Opinion

Why did Hillary Clinton lie about her health?

The Clinton campaign concealed her illness from the public. This could have disastrous consequences.

Hillary Clinton's presidential campaign just made a massive error. We'll know within the next few weeks if the error will prove to be catastrophic.

On Sunday, Clinton abruptly left a Manhattan ceremony marking the 15th anniversary of the 9/11 terrorist attacks. A video shows her shakily stumbling while trying to get into a van to leave. The candidate's physician later offered this explanation: Clinton has had an allergy-related cough for some time, and during an examination on Friday, the Democratic nominee was diagnosed with pneumonia, put on antibiotics, and told to take time out to rest. She became overheated and dehydrated during Sunday morning's event, which led her to collapse. She's now home in Chappaqua and on the road to recovery.

Compare this timeline to details from Hillary Clinton's public schedule and behavior over these same two days.

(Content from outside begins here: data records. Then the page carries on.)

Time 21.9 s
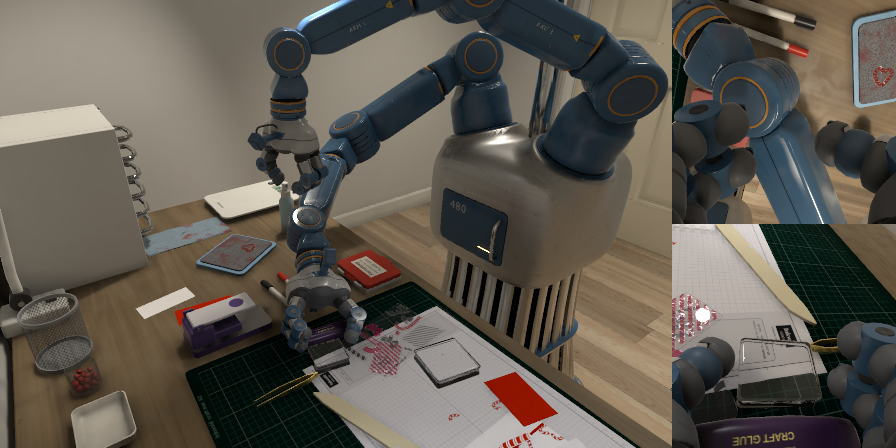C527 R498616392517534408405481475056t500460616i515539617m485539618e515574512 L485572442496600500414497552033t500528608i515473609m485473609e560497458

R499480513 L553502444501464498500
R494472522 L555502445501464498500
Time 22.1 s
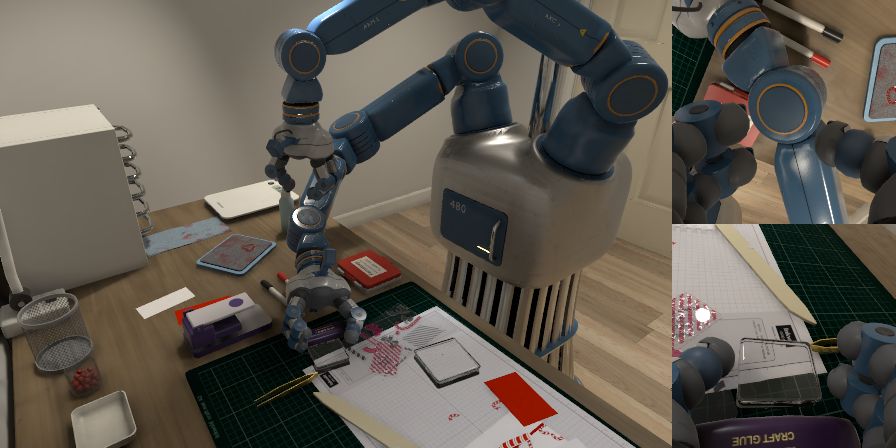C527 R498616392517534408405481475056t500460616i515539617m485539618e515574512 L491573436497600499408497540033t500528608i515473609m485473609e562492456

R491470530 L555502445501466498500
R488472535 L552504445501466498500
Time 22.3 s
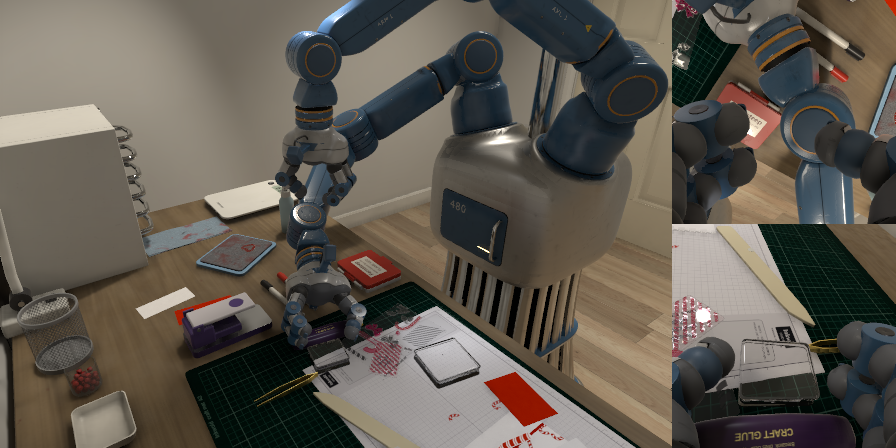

After Clinton was diagnosed with pneumonia and put on antibiotics, she did not, as her physician recommended, take time out to rest. Instead, she attended a fundraiser featuring Barbra Streisand. Then on Sunday morning, she attended the 9/11 commemoration, became "overheated," and woozily wobbled rather dramatically. Ninety minutes later she exited her daughter Chelsea's apartment building to tell the press she was "feeling great." The Secret Service permitted a young girl to come over to give the candidate a hug.

It was only a few hours later when her campaign finally announced that she has pneumonia and is recovering.

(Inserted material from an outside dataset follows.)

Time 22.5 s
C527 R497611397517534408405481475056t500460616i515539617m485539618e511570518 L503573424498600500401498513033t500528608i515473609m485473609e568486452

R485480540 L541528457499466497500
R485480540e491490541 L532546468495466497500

The most charitable reading of this timeline is that her campaign — presumably with the blessing and perhaps insistence of the candidate — fully intended to keep her illness a secret from the public. Let's be clear about what this means: Her campaign intended to lie. Even though doing so would require her to keep up a public schedule that might well make her condition worse and require ever-more elaborate forms of concealment. Because, of course, to curtail her schedule would raise questions that might reveal the truth.

So even after she collapsed, the campaign decided the ruse would continue. It arranged for the candidate to make her curbside declaration of wellness, even bringing on the girl to give her a "spontaneous" hug. (Clinton's protection detail would never have permitted a genuinely spontaneous embrace on the street, even by a child.)

It's easy to understand why the Clinton campaign would want to keep this kind of news a secret. The candidate doesn't trust the media. The right has been hitting her over supposed health issues for months (and even years), and the assault has picked up in intensity over the past week or so — since Clinton found herself in the midst of an extended coughing fit at a campaign event in Cleveland. Then there's the gender dynamic. Donald Trump presents himself as a hyper-masculine tough guy, while Clinton is the first female presidential nominee. The Clinton camp is probably twice as terrified of their candidate looking frail as a less path-breaking campaign would be.

So the campaign chose to lie. The potential reward was considerable: namely, an absence of politically damaging news stories about Clinton's medical condition. But the risk was enormous — and it's blown up in their faces. Because now the story isn't just that Clinton is ill. It's that, once again, she's untrustworthy — and this time about her own health.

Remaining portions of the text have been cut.